No sabía cuál sería su reacción si se despertaba y se encontraba con mi mano sobre su sexo del que no podía estar muy lejos. Temía las consecuencias y pensé en detenerme y abandonar aquella exploración. Poseía a la hija, tenía tanto sexo como podía desear mi temperamento ardiente, podía volver a follármela incluso, ¿por qué entonces exponerme a tener un disgusto, por qué tenía el deseo irrefrenable de aquella mujer que nunca me había dado motivos para suponer que deseara algo de mí? No lo sabía pero, sin embargo, el temor no fue suficiente a detener la fuerza de mi deseo.
Con la lentitud de un caracol mi mano siguió subiendo hacia su entrepierna. Deseaba con el ansia de un sediento sentir su sexo bajo mi mano. Alcancé la unión de los muslos y noté sobre el dorso de mi mano la tela del camisón arrugado casi sobre las caderas. Volví a mirarla entre las pestañas antes de seguir adelante. Respiraba sincopadamente tal como lo haría una persona dormida y alcancé por fin el principio de su herida y la suavidad de raso de los gordezuelos labios de su sexo. Mi mano se detuvo sorprendida al no encontrar pelo, ni un solo rizo. Nada, tan imberbe como una niña de seis años y supuse que se lo había depilado aunque no dejaba de extrañarme.

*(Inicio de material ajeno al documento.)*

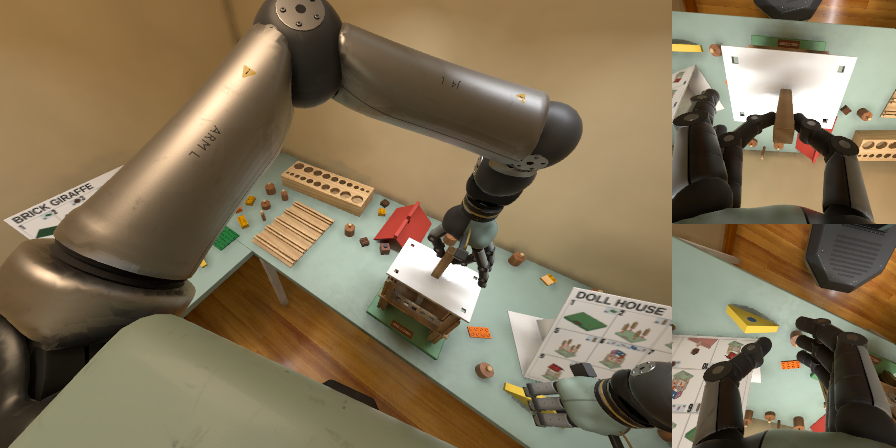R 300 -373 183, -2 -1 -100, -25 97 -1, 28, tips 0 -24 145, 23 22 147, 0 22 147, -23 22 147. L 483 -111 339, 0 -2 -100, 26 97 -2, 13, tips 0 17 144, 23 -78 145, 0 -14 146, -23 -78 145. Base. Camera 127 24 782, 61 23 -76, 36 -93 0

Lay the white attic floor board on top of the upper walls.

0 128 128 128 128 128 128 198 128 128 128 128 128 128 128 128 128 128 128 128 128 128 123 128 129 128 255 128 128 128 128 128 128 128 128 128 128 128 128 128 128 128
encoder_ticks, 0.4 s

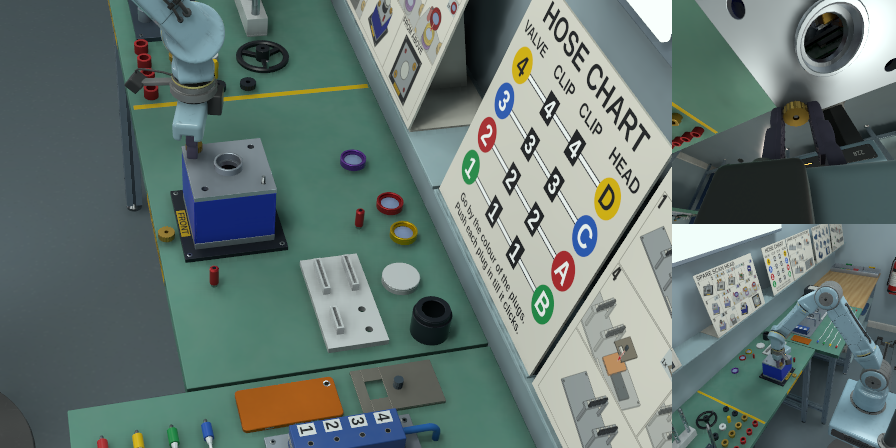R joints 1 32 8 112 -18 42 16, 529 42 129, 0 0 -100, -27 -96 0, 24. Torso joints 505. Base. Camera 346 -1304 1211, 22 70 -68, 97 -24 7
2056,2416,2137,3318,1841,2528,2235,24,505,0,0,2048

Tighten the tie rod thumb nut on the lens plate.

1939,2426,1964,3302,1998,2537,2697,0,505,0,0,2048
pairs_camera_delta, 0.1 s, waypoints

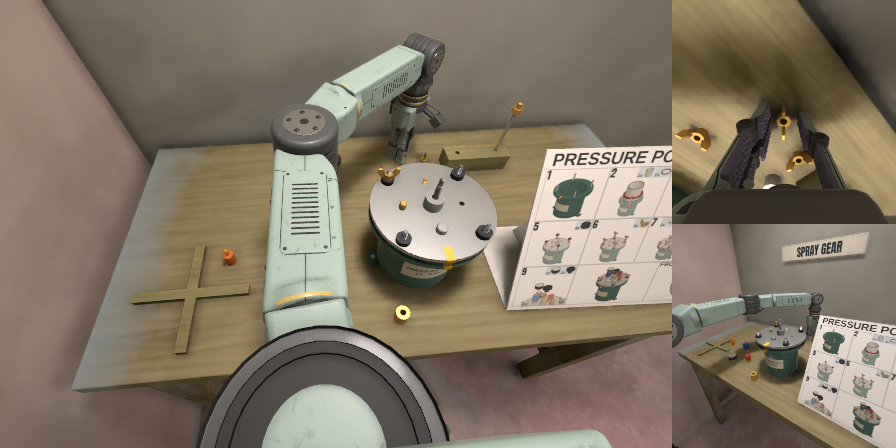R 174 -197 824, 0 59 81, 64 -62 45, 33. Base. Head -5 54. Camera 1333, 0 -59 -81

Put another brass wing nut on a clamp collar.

Con la yema de los dedos acaricié el principio de su vulva que, quizá por la posición de sus muslos, me pareció tan cerrada como la de una adolescente. Me retiré rápido al oír como inspiraba profundamente y, poco después, se giraba en la cama descansando en posición supina. Por entre las pestañas volví a mirarla. Tenía los labios ligeramente entreabiertos, pero no la oía respirar. Seguí mirándola en espera de un movimiento de sus pestañas o de un signo cualquiera que me demostrara que simulaba el sueño, pero no observé nada de eso, al contrario, mi impresión era que dormía plácidamente.
Lentamente mi mano volvió sobre su muslo. Ahora podía advertir las piernas más separadas. También los muslos estaban más separados que antes. Con una lentitud desesperante, mi mano fue subiendo. Fue una ascensión larguísima hasta su sexo, una ascensión enervante dada mi ansiedad por volver a sentir otra vez bajo mi mano su precioso sexo tan parecido al de una niña.